Weenie laughed chucklingly.

“Tell’s some more,” she said.

“Sometimes,” said the mother, “when I was working the machine she used to play with the tools in the drawer. And she always called the screw-driver ‘mama’s coy-guiby.’”

[50]
]
Dolly laughed derisively this time to vindicate the R’s her tongue could not bring straight.

“Coy-guiby, coy-guiby,” she echoed mockingly.

The mother smiled.

“Dolly could not say pinafore,” she continued, “until she was quite a great girl. ‘Pindispy’ she used to call it—‘banty my pindispy, mama,’ meant ‘button my pinafore,’ but no one would have guessed it, would they, Phyl?”

But Phyl gave Dolly a sudden loving kiss just where the pink had sprung again on her cheek, and the intricacies of language were no longer dwelt upon.

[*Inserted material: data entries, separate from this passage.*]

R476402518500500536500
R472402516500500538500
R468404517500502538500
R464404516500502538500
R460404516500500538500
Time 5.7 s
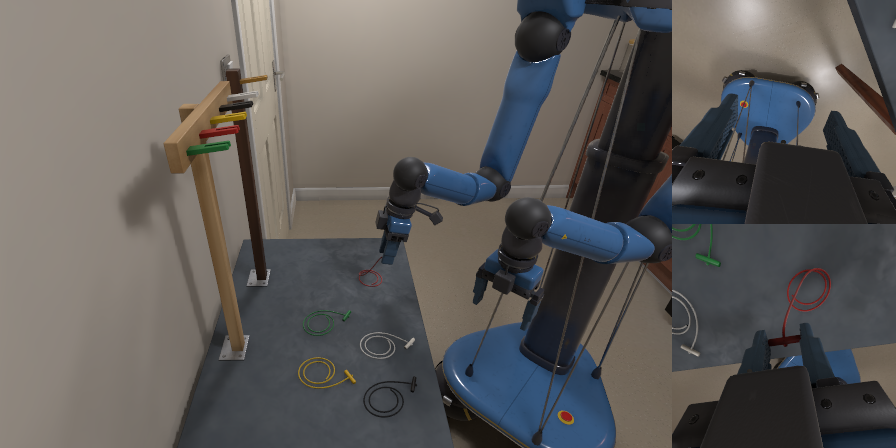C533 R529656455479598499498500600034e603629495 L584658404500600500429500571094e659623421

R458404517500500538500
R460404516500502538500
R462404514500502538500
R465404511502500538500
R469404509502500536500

“Dear ones,” the mother said, growing suddenly grave, “in two more days I may have a very great piece of news to tell you. But I have something to tell you even now. In just one month we shall go away for ever from this house. We are very, very poor now, so poor I am almost afraid to think about it. But that you knew, didn’t you?”

They had just known without comprehending. True, they had said good-bye to the servants, and had known they were being sent away because the mother could no longer afford to pay them. And they knew Mr. Conway’s children were all gone to make ways for themselves in the world.